Maybe somebody has a recommendation on a similar article, but on programming sound? Somehow there's much less material on working with sound (especially low-level details about low-latency realtime sound effects) than on working with images.
Programming sound is hard. Real-time stuff is almost always coded in C or C++ because it needs to be performant and latency is always a consideration. One dropped sample can be heard and you can't afford to delay because things need to feel responsive if they are real-time. There are lots of interesting projects out there but there is also a wealth of creative coding in the area, especially in environments like Max/MSP, PureData who are creating algorithms from scratch inside and possibly porting them out to other code bases. One good project is [1] which is aimed at making C++ coding for audio easier and more accessible. The focus is quite wide and aims at webaudio, VST, faust code etc.
I've figured as much about performance, somehow while working with video I rarely reach for C++ lately, the firm realtime nature of sound makes performance harder than video even though the bitrate is orders of magnitude lower. Thanks for the link, will be looking at that and PortAudio.
IO depends on your target environment. Targets include Webaudio, VSTs, mobile, and frameworks like PortAudio.
Some environments include some packaged DSP algos. E.g. webaudio and Apple's audio frameworks both have useful "modules" you can hook together. Sound dev languages like Csound, SuperCollider, and PD are almost nothing but stock modules with some options to roll your own. Other environments like VSTs need custom DSP development, usually in C++.

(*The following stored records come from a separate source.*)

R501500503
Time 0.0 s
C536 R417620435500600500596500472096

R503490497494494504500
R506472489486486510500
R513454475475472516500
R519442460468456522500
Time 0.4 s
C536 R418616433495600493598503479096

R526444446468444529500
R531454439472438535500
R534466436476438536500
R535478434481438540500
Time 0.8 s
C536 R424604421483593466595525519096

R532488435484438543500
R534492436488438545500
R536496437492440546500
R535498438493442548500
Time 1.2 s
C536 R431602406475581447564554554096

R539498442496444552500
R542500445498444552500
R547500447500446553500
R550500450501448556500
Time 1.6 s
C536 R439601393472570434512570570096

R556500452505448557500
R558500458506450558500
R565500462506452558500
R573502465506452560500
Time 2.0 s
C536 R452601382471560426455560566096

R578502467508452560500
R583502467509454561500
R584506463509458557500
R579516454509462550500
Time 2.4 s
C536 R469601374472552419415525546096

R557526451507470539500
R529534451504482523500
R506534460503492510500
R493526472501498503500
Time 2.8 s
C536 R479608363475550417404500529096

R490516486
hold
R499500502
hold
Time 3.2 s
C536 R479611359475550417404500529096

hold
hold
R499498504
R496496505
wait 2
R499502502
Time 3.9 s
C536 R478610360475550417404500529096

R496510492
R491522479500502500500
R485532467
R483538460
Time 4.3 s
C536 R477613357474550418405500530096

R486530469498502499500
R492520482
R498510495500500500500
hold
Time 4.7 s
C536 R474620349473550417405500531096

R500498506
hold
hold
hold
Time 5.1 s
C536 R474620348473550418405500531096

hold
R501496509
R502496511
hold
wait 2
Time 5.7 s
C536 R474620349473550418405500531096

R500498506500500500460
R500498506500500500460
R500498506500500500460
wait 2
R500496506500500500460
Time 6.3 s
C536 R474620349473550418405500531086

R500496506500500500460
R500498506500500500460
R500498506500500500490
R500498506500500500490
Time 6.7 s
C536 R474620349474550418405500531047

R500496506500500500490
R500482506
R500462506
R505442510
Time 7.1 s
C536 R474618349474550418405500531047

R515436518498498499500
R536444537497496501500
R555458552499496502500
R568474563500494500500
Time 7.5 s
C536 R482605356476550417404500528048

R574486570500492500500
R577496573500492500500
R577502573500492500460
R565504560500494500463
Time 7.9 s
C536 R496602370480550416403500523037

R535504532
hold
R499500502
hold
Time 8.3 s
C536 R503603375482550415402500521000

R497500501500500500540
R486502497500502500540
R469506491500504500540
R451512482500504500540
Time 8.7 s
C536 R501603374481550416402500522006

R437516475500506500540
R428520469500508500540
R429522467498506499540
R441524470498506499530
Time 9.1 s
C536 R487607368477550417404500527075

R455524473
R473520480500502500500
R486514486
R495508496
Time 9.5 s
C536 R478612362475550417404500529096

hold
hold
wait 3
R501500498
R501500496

Custom DSP is difficult and specialised, although you can get some way into it copy-pasting popular algos in a cookbook way without necessarily understanding how they work.
For the real thing you have to understand discrete time domain representations of various mathematical abstractions that describe signal generation (oscillators, sample players) and processing (filters, distortion, time-based effects like reverb.)
Trivial models can be fairly simple but sound very sterile. Non-trivial models sound more musical but are much harder to design.
As an example, here's a complete course in digital filter design.
There's a similar amount to learn about reverb design, complex oscillator models, and Fourier analysis and synthesis. Even basic sampling theory isn't completely trivial.
The founder, and sole developer of Mutable Instruments (a well known modular audio/synth maker) wrote about her recommendations on how to get started in audio programming here [0]. Much recommended for the cited books, and general/business advice on making a hardware audio product.
The reply like this is what I was hoping for! BTW, the actual forum thread (linked at your link) seems to exist only in the Google cache at [0], or am I missing something?
I saw that too after posting! Thanks for posting the link to the Google Cache. The book recommendations and suggested progression are really great — Mutable / Émilie is awesome in all kinds of ways..!
I would look at some of the repro arcade emulation code bases and game sound programming as those area's will cover many aspects of your requirements.